Returning Historic B-29 to Former Glory

May 14, 2014 10:48am

Doc in desert.jpg

With a maximum range of 5,600 nautical miles and max speed of 357 mph, you’d think a Boeing B-29 Superfortress could make the trip from the California desert to Wichita in no time flat. But for B-29, Doc, delivered in the final months of World War II, it’s been a four-decade-long journey with more twists and turns than an ascent of Mount Everest.

After spending 42 years deteriorating in the western Mojave Desert at the U.S. Naval Weapons Testing Center, Doc was rescued in 1998 by Tony Mazzolini and an intrepid group of volunteers. Mazzolini had dreamed of finding a fully-restorable B-29 since the mid-80s – a dream that, at times, seemed more like a nightmare. Between bureaucratic roadblocks, a constant flow of misinformation and behind-the-scenes intrigue, it’s a wonder that Doc’s resurrection ever gained traction.

Mazzolini’s passion and persistence are paying off and will soon culminate in the form of a flying tribute to the Greatest Generation. A volunteer workforce is performing the restoration right here in Wichita. Doc will be one of only two airworthy Superfortresses worldwide, and there are no known remaining B-29 airframes restorable to flying condition. So, Doc is essentially a rare national treasure.

Doc’s Friends, a volunteer-powered nonprofit organization, was formed by Wichita business leaders to help Mazzolini and Doc cross the restoration finish line. Jeff Turner, retired Spirit AeroSystems CEO, leads the board.

“This project has been a labor of love for Tony for many years.
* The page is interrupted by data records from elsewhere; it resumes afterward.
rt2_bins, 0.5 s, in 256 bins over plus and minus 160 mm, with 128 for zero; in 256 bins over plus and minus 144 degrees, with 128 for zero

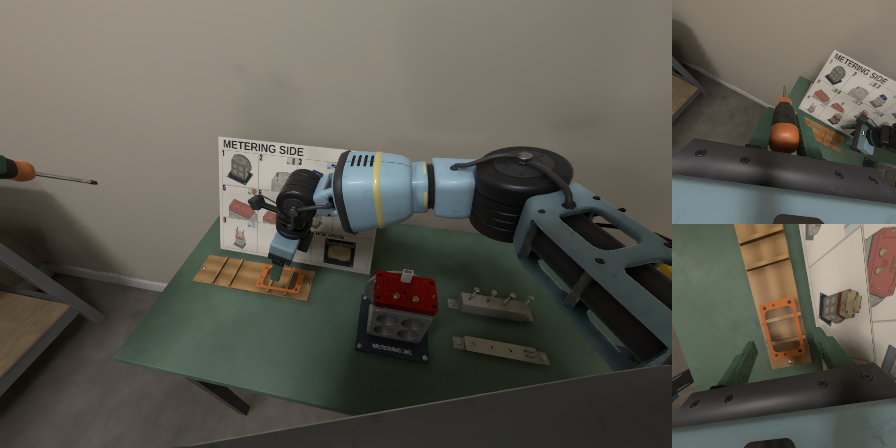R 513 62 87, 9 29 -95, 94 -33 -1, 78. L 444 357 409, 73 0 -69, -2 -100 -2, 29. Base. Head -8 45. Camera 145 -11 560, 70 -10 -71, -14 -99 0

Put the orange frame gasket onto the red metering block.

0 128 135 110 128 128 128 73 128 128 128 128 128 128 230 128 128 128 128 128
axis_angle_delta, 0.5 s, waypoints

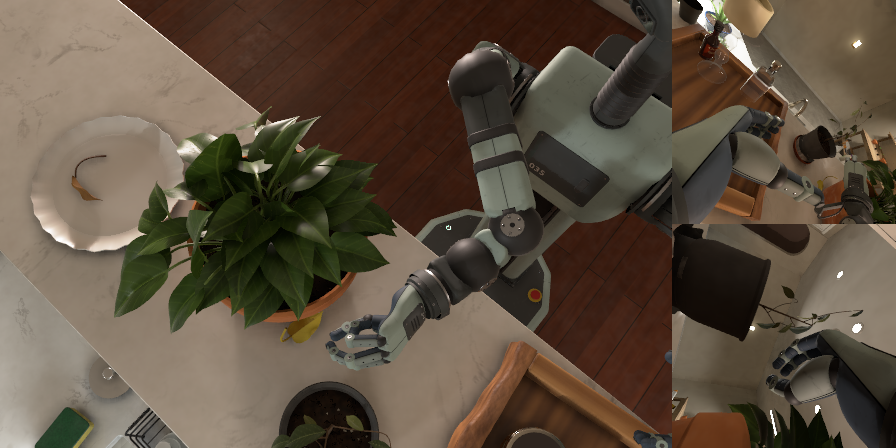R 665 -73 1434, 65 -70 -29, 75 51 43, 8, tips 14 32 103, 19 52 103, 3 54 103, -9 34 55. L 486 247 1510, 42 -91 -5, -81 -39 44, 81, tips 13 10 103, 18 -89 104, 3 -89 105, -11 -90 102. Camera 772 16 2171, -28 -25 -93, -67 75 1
To say this man is simply tenacious would be a gross understatement, and his enthusiasm is highly infectious,” said Turner. “Hundreds of volunteers, including even some of those who originally built B-29s at the Boeing Wichita plant during the war, have taken up the mission and are bringing Doc back from the brink of destruction. It was originally Tony’s vision, but now it’s shared and supported by individuals and organizations both in Wichita and across the globe.”

Progress is ramping up on the restoration in the vintage Quonset-style hangar at the Boeing facility on the west side of McConnell Air Force Base. All four engines, plus a spare, have been purchased and are in the process of being mounted to the wings of the aircraft. All four propellers have been overhauled, and three are already on-engine. Control surfaces – “tail feathers” to the old-timers – have been artfully restored with their fabric skins and are being installed and re-rigged. New fuel cells, much lighter than the original self-sealing wartime versions, have been delivered and are currently being installed.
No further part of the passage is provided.